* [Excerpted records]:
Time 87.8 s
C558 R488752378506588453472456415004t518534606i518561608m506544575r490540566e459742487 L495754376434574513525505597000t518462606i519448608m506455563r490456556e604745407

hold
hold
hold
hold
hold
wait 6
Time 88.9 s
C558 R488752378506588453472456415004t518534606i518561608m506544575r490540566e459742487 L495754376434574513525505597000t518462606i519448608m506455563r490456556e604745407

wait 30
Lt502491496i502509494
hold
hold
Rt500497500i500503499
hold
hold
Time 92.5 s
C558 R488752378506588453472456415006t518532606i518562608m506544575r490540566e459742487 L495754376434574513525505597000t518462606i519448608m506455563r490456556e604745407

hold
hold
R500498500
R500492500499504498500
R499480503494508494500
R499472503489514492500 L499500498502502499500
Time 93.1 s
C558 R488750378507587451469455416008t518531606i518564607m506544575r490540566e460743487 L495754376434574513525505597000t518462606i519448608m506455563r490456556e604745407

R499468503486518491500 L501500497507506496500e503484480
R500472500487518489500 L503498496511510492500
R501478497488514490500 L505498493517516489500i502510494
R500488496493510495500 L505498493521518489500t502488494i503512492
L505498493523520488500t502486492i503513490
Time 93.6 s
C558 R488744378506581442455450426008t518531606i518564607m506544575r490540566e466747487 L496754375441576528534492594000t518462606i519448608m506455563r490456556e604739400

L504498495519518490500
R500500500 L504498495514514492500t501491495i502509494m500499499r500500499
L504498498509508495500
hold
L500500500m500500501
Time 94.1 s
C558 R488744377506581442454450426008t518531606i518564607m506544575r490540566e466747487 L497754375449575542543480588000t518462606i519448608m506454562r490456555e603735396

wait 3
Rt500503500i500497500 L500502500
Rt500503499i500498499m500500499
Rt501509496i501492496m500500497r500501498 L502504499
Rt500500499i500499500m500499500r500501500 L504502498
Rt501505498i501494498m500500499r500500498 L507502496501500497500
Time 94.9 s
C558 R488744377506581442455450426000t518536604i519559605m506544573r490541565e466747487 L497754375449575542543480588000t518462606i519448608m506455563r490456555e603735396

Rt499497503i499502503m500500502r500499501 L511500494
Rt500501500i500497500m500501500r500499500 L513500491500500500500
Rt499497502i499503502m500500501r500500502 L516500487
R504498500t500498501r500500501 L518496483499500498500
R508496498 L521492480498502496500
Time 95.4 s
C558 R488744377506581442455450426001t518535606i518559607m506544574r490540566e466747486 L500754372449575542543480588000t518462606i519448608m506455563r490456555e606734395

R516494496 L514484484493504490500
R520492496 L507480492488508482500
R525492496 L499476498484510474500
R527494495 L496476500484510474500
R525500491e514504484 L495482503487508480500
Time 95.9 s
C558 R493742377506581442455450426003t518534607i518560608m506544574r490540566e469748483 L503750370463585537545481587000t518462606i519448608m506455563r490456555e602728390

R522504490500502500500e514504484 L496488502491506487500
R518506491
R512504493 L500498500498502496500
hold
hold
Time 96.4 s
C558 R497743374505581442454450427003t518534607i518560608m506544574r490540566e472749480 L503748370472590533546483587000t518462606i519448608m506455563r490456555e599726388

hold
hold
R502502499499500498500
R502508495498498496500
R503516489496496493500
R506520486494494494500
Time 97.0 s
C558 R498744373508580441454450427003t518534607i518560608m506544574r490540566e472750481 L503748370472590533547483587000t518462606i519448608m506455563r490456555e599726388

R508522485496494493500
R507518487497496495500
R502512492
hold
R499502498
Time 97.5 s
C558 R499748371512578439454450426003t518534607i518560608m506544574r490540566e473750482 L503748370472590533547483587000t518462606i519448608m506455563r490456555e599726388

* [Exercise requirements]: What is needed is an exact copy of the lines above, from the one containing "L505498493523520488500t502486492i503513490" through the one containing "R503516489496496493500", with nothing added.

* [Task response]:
L505498493523520488500t502486492i503513490
Time 93.6 s
C558 R488744378506581442455450426008t518531606i518564607m506544575r490540566e466747487 L496754375441576528534492594000t518462606i519448608m506455563r490456556e604739400

L504498495519518490500
R500500500 L504498495514514492500t501491495i502509494m500499499r500500499
L504498498509508495500
hold
L500500500m500500501
Time 94.1 s
C558 R488744377506581442454450426008t518531606i518564607m506544575r490540566e466747487 L497754375449575542543480588000t518462606i519448608m506454562r490456555e603735396

wait 3
Rt500503500i500497500 L500502500
Rt500503499i500498499m500500499
Rt501509496i501492496m500500497r500501498 L502504499
Rt500500499i500499500m500499500r500501500 L504502498
Rt501505498i501494498m500500499r500500498 L507502496501500497500
Time 94.9 s
C558 R488744377506581442455450426000t518536604i519559605m506544573r490541565e466747487 L497754375449575542543480588000t518462606i519448608m506455563r490456555e603735396

Rt499497503i499502503m500500502r500499501 L511500494
Rt500501500i500497500m500501500r500499500 L513500491500500500500
Rt499497502i499503502m500500501r500500502 L516500487
R504498500t500498501r500500501 L518496483499500498500
R508496498 L521492480498502496500
Time 95.4 s
C558 R488744377506581442455450426001t518535606i518559607m506544574r490540566e466747486 L500754372449575542543480588000t518462606i519448608m506455563r490456555e606734395

R516494496 L514484484493504490500
R520492496 L507480492488508482500
R525492496 L499476498484510474500
R527494495 L496476500484510474500
R525500491e514504484 L495482503487508480500
Time 95.9 s
C558 R493742377506581442455450426003t518534607i518560608m506544574r490540566e469748483 L503750370463585537545481587000t518462606i519448608m506455563r490456555e602728390

R522504490500502500500e514504484 L496488502491506487500
R518506491
R512504493 L500498500498502496500
hold
hold
Time 96.4 s
C558 R497743374505581442454450427003t518534607i518560608m506544574r490540566e472749480 L503748370472590533546483587000t518462606i519448608m506455563r490456555e599726388

hold
hold
R502502499499500498500
R502508495498498496500
R503516489496496493500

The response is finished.